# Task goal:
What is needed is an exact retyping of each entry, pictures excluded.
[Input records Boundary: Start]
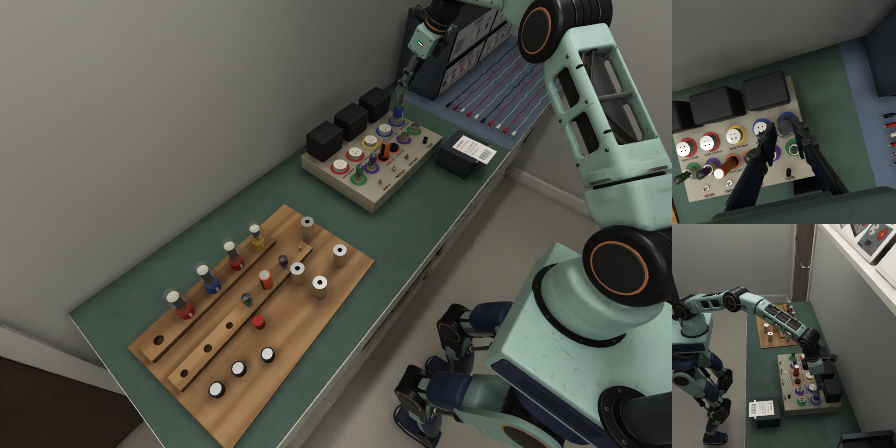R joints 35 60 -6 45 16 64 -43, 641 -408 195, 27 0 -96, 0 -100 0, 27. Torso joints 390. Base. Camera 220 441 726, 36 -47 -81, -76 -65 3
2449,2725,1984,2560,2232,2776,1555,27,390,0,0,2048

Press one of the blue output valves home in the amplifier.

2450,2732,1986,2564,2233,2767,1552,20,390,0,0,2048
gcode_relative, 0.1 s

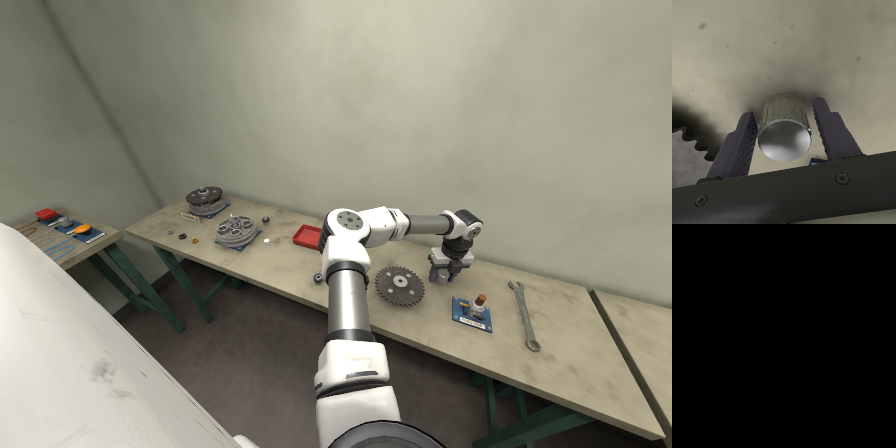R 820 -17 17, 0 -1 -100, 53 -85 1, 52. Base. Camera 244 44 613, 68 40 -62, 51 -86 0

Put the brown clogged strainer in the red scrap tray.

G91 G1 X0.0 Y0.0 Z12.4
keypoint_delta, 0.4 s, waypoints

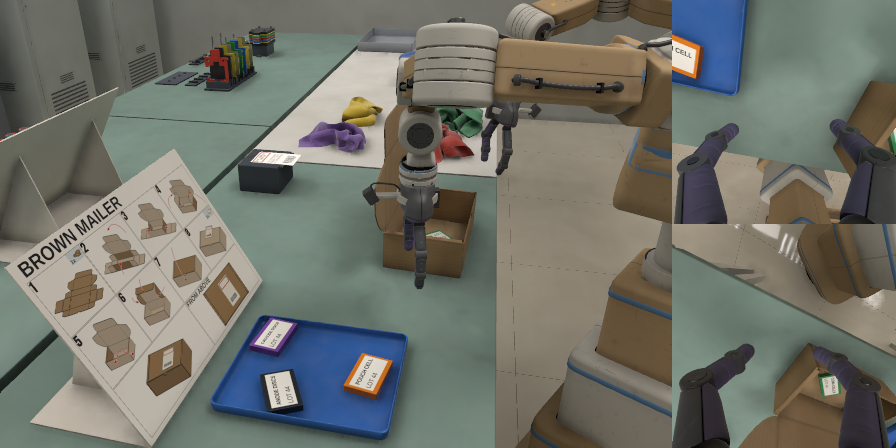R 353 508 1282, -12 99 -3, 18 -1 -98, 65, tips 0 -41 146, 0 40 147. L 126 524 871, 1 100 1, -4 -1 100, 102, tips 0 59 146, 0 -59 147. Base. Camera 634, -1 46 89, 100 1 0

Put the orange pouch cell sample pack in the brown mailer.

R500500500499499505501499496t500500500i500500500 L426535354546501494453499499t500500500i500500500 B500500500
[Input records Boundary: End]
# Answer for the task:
R joints 35 60 -6 45 16 64 -43, 641 -408 195, 27 0 -96, 0 -100 0, 27. Torso joints 390. Base. Camera 220 441 726, 36 -47 -81, -76 -65 3
2449,2725,1984,2560,2232,2776,1555,27,390,0,0,2048

Press one of the blue output valves home in the amplifier.

2450,2732,1986,2564,2233,2767,1552,20,390,0,0,2048
gcode_relative, 0.1 s

R 820 -17 17, 0 -1 -100, 53 -85 1, 52. Base. Camera 244 44 613, 68 40 -62, 51 -86 0

Put the brown clogged strainer in the red scrap tray.

G91 G1 X0.0 Y0.0 Z12.4
keypoint_delta, 0.4 s, waypoints

R 353 508 1282, -12 99 -3, 18 -1 -98, 65, tips 0 -41 146, 0 40 147. L 126 524 871, 1 100 1, -4 -1 100, 102, tips 0 59 146, 0 -59 147. Base. Camera 634, -1 46 89, 100 1 0

Put the orange pouch cell sample pack in the brown mailer.

R500500500499499505501499496t500500500i500500500 L426535354546501494453499499t500500500i500500500 B500500500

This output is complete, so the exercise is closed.